With the development of economy, people will involve loans in their daily lives. Many people need money badly, but they don't meet the requirements of banks. They can only find some intermediaries, but many intermediaries are liars. They just want to make money from it, regardless of the customer's situation. Eventually, customers will be heavily in debt, which will affect their lives.
First, the qualification of packaging loans is suspected of fraudulent loans, and there will be various risks.
When people need money in their daily lives, they usually borrow from formal financial institutions, but formal institutional loans require personal qualifications. Some people can't borrow money from financial institutions without real estate license, so they can only find personal intermediary. In order to make money, these personal intermediaries will try their best to package loan customers and transfer the property to personal names. They are suspected of lending and have violated relevant laws. So it is best not to adopt this method, otherwise they will take great risks.
Second, the intermediary charges are expensive, and the inability to repay will affect personal credit information.
Intermediaries take the form of packaging customers and borrow a lot from banks. Although individuals have alleviated their urgent needs, they need to pay a high intermediary fee to the intermediary. Moreover, this kind of loan is a short-term loan. Once customers are unable to repay, they will bear huge loans, personal credit information will be affected, and their lives will be greatly affected.
Third, don't trust personal intermediaries.

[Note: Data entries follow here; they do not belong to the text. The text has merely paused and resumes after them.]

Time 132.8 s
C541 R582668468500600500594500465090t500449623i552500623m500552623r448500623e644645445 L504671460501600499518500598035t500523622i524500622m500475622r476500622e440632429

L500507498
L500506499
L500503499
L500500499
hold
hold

Loans need to go to formal institutions.
When people need large loans, it is best to go to formal institutions for loans, so that they will not bear huge interest and risks. Financial intermediaries in the market are all for making money. They won't cheat loans from banks through various operations based on the actual situation of customers, so they won't take care of lenders, which will affect personal credit information and make borrowers bear debts for a long time.
Personal loans should not be trusted by such financial intermediaries, but should be lent to formal institutions. If you have other views on this, please leave a message for discussion.